This configuration provides protection against outsiders at the lowest cost.
The governance profile used in this scenario is the following:
<dds>
<domain_access_rules>
<domain_rule>
<domains>
<id_range>
<min>0</min>
</id_range>
</domains>
<allow_unauthenticated_participants>false</allow_unauthenticated_participants>
<enable_join_access_control>false</enable_join_access_control>
<discovery_protection_kind>NONE</discovery_protection_kind>
<liveliness_protection_kind>NONE</liveliness_protection_kind>
<rtps_protection_kind>SIGN</rtps_protection_kind>
<topic_access_rules>
<topic_rule>
<topic_expression>*</topic_expression>
<enable_discovery_protection>false</enable_discovery_protection>
<enable_liveliness_protection>false</enable_liveliness_protection>
<enable_read_access_control>false</enable_read_access_control>
<enable_write_access_control>false</enable_write_access_control>
<metadata_protection_kind>NONE</metadata_protection_kind>
<data_protection_kind>NONE</data_protection_kind>
</topic_rule>
</topic_access_rules>
</domain_rule>
</domain_access_rules>
</dds>
RTPS ‘Encrypt’
This scenario sets the rtps_protection_kind
to ENCRYPT
. This configuration
is similar to the protection TLS
provides.
The governance profile used in this scenario is the following:
<dds>
<domain_access_rules>
<domain_rule>
<domains>
<id_range>
<min>0</min>
</id_range>
</domains>
<allow_unauthenticated_participants>false</allow_unauthenticated_participants>
<enable_join_access_control>false</enable_join_access_control>
<discovery_protection_kind>NONE</discovery_protection_kind>
<liveliness_protection_kind>NONE</liveliness_protection_kind>
<rtps_protection_kind>ENCRYPT</rtps_protection_kind>
<topic_access_rules>
<topic_rule>
<topic_expression>*</topic_expression>
<enable_discovery_protection>false</enable_discovery_protection>
<enable_liveliness_protection>false</enable_liveliness_protection>
<enable_read_access_control>false</enable_read_access_control>
<enable_write_access_control>false</enable_write_access_control>
<metadata_protection_kind>NONE</metadata_protection_kind>
<data_protection_kind>NONE</data_protection_kind>
</topic_rule>
</topic_access_rules>
</domain_rule>
</domain_access_rules>
</dds>
RTPS ‘Sign with Original Authentication’ and Data ‘Encrypt’

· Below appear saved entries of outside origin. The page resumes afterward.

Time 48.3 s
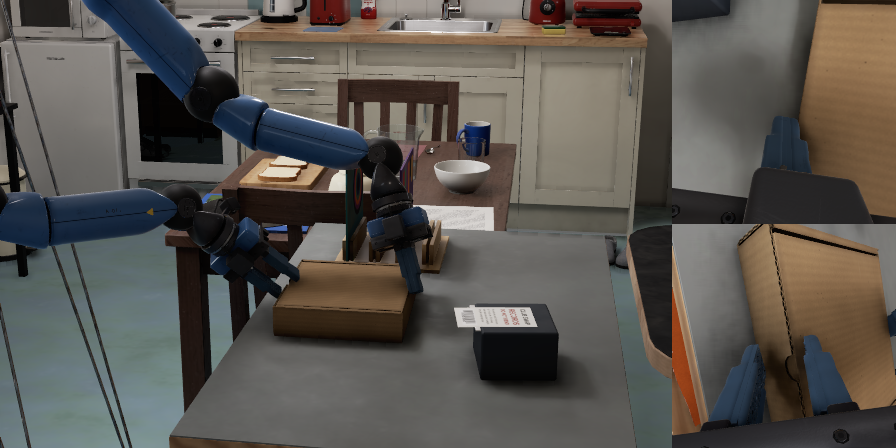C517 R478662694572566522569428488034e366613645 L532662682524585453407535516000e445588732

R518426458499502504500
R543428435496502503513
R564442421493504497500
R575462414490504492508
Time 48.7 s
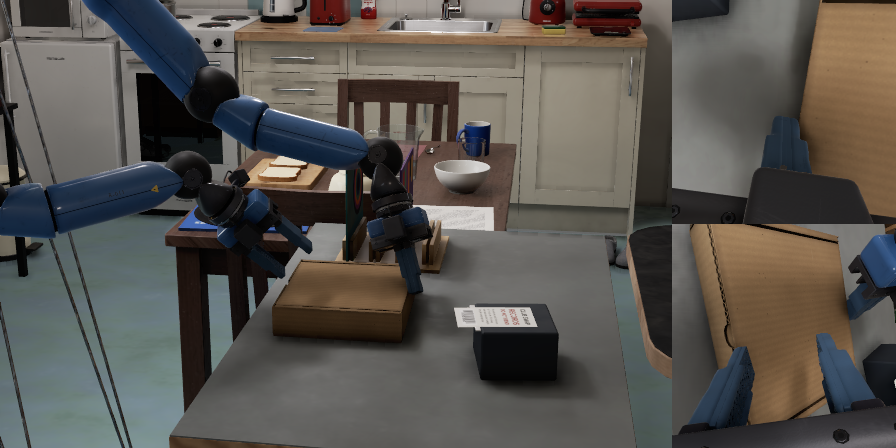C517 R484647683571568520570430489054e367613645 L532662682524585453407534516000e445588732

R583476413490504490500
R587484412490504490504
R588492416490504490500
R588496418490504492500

This scenario sets the rtps_protection_kind
to SIGN_WITH_ORIGIN_AUTHENTICATION
. It also sets
the data_protection_kind
to ENCRYPT
. This configuration is the common
choice for intra-domain protection and confidentiality.
The governance profile used in this scenario is the following:
<dds>
<domain_access_rules>
<domain_rule>
<domains>
<id_range>
<min>0</min>
</id_range>
</domains>
<allow_unauthenticated_participants>false</allow_unauthenticated_participants>
<enable_join_access_control>false</enable_join_access_control>
<discovery_protection_kind>NONE</discovery_protection_kind>
<liveliness_protection_kind>NONE</liveliness_protection_kind>
<rtps_protection_kind>SIGN_WITH_ORIGIN_AUTHENTICATION</rtps_protection_kind>
<topic_access_rules>
<topic_rule>
<topic_expression>*</topic_expression>
<enable_discovery_protection>false</enable_discovery_protection>
<enable_liveliness_protection>false</enable_liveliness_protection>
<enable_read_access_control>false</enable_read_access_control>
<enable_write_access_control>false</enable_write_access_control>
<metadata_protection_kind>NONE</metadata_protection_kind>
<data_protection_kind>ENCRYPT</data_protection_kind>
</topic_rule>
</topic_access_rules>
</domain_rule>
</domain_access_rules>
</dds>
RTPS ‘Sign,’ Submessage ‘Encrypt with Original Authentication,’ and Data ‘Encrypt’
This scenario sets the rtps_protection_kind
to SIGN
. It also sets
the data_protection_kind
to ENCRYPT
and the metadata_protection_kind
to
ENCRYPT_WITH_ORIGIN_AUTHENTICATION
. This configuration offers the most robust
protection.
The governance profile used in this scenario is the following:
<?xml version="1.0" encoding="UTF-8"?>
<dds>
<domain_access_rules>
<domain_rule>
<domains>
<id_range>
<min>0</min>
</id_range>
</domains>
<allow_unauthenticated_participants>false</allow_unauthenticated_participants>
<enable_join_access_control>false</enable_join_access_control>
<discovery_protection_kind>NONE</discovery_protection_kind>
<liveliness_protection_kind>NONE</liveliness_protection_kind>
<rtps_protection_kind>SIGN</rtps_protection_kind>
<topic_access_rules>
<topic_rule>
<topic_expression>*</topic_expression>
<enable_discovery_protection>false</enable_discovery_protection>
<enable_liveliness_protection>false</enable_liveliness_protection>
<enable_read_access_control>false</enable_read_access_control>
<enable_write_access_control>false</enable_write_access_control>
<metadata_protection_kind>ENCRYPT_WITH_ORIGINAL_AUTHENTICATION</metadata_protection_kind>
<data_protection_kind>ENCRYPT</data_protection_kind>
</topic_rule>
</topic_access_rules>
</domain_rule>
</domain_access_rules>
</dds>
RTPS ‘Sign,’ Submessage ‘Encrypt’
This scenario sets the rtps_protection_kind
to SIGN
. It also sets the
metadata_protection_kind
to ENCRYPT
. This configuration allows user data confidentiality
(with insiders protection) while keeping Wireshark capabilities.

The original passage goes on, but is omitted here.